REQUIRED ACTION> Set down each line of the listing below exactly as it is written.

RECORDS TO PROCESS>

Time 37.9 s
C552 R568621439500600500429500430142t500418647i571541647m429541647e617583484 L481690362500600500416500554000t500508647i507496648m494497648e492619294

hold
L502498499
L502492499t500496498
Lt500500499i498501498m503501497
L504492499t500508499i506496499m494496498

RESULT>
Time 37.9 s
C552 R568621439500600500429500430142t500418647i571541647m429541647e617583484 L481690362500600500416500554000t500508647i507496648m494497648e492619294

hold
L502498499
L502492499t500496498
Lt500500499i498501498m503501497
L504492499t500508499i506496499m494496498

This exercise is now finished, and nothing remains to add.